From Heartbreak to Champion: Tim Kalinowski

By Isabella Apple


Tim Kalinowski was first introduced to the ice at the age of three while living in Colorado by his dad.


“He threw skates on me and just grabbed me by the arms and he did all the skating and took me gliding around the ice for my first experience on skates. I got more into actual hockey when I was around four or five.” said the forward.


The Kalinowski’s moved to Massachusetts where Mr. Kalinowski signed a young Tim up for a Learn to Skate program at 8 am on Sunday mornings. Tim’s dad had grown up a skier and knew that to become great at a winter sport there were a lot of early mornings and late nights in Tim’s future - he wanted to prepare his son early on for this.


Tim remembers those 8 am practices felt like 3 am to his tired brain. The Sunday morning struggle of running out of the warm embrace of his own bed and into the comfort of his mother’s every Sunday to try and just once get out of skating became routine. Although every time Tim got to practice and on the ice, the whining faded away and he just skated.


Tim described his hometown with words from his grandfather. His grandfather said the number of basketball hoops tells you how good the town is at basketball, but in Marblehead, Massachusetts there are hockey nets in every driveway. As a kid, he remembered idolizing the Marblehead High School players “as if they were NHLers” and it became his dream to win a championship for Marblehead like he had watched those before him.

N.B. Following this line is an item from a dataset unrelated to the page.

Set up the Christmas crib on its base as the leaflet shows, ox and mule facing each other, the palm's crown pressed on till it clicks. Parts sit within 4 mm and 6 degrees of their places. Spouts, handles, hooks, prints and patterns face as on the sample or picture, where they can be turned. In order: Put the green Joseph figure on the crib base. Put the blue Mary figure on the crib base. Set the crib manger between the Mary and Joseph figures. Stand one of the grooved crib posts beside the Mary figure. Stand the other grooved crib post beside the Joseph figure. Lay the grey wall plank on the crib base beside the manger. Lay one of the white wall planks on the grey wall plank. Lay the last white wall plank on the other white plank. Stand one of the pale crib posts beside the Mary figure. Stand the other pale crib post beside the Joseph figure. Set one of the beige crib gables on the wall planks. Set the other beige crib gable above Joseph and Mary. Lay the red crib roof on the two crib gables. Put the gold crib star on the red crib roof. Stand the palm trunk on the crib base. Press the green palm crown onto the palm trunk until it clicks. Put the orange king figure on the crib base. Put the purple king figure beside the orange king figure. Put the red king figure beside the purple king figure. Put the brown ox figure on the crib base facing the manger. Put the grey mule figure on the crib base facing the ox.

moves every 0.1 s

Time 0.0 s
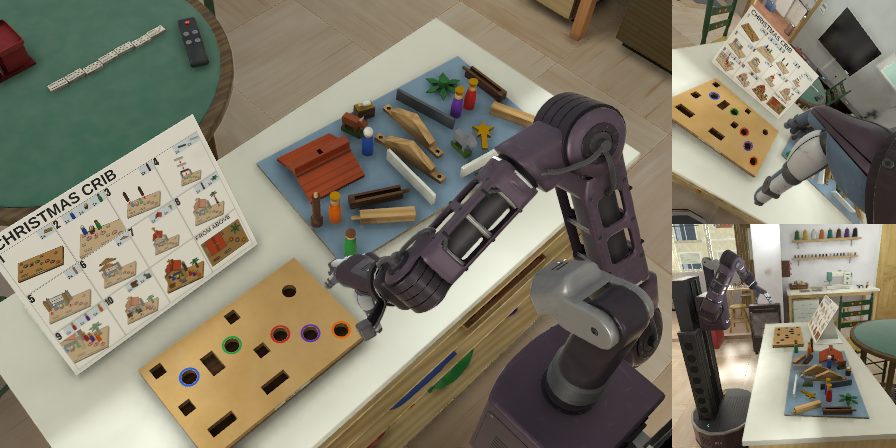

Tim played both hockey and baseball all his life but skated and worked on his hockey always. By the time he started high school he made the varsity hockey team and he and the boys he had started Learn to Skate with began their personal quest to bring a championship back home.


After going 23-0-1 his senior year, setting the regular-season wins record in Massachusetts, they were upset 3-2 in the semi-finals. To this day Tim still considers this one of the worst days of his life.


“It was the worst heartbreak ever. I don’t know if I went to school for two weeks, I was shattered from [losing]. It was absolutely miserable,” recalled the sophomore. “I can’t go back and watch the game, I can’t talk about it, read about it, my parents know we cannot bring [the game] up in our household.”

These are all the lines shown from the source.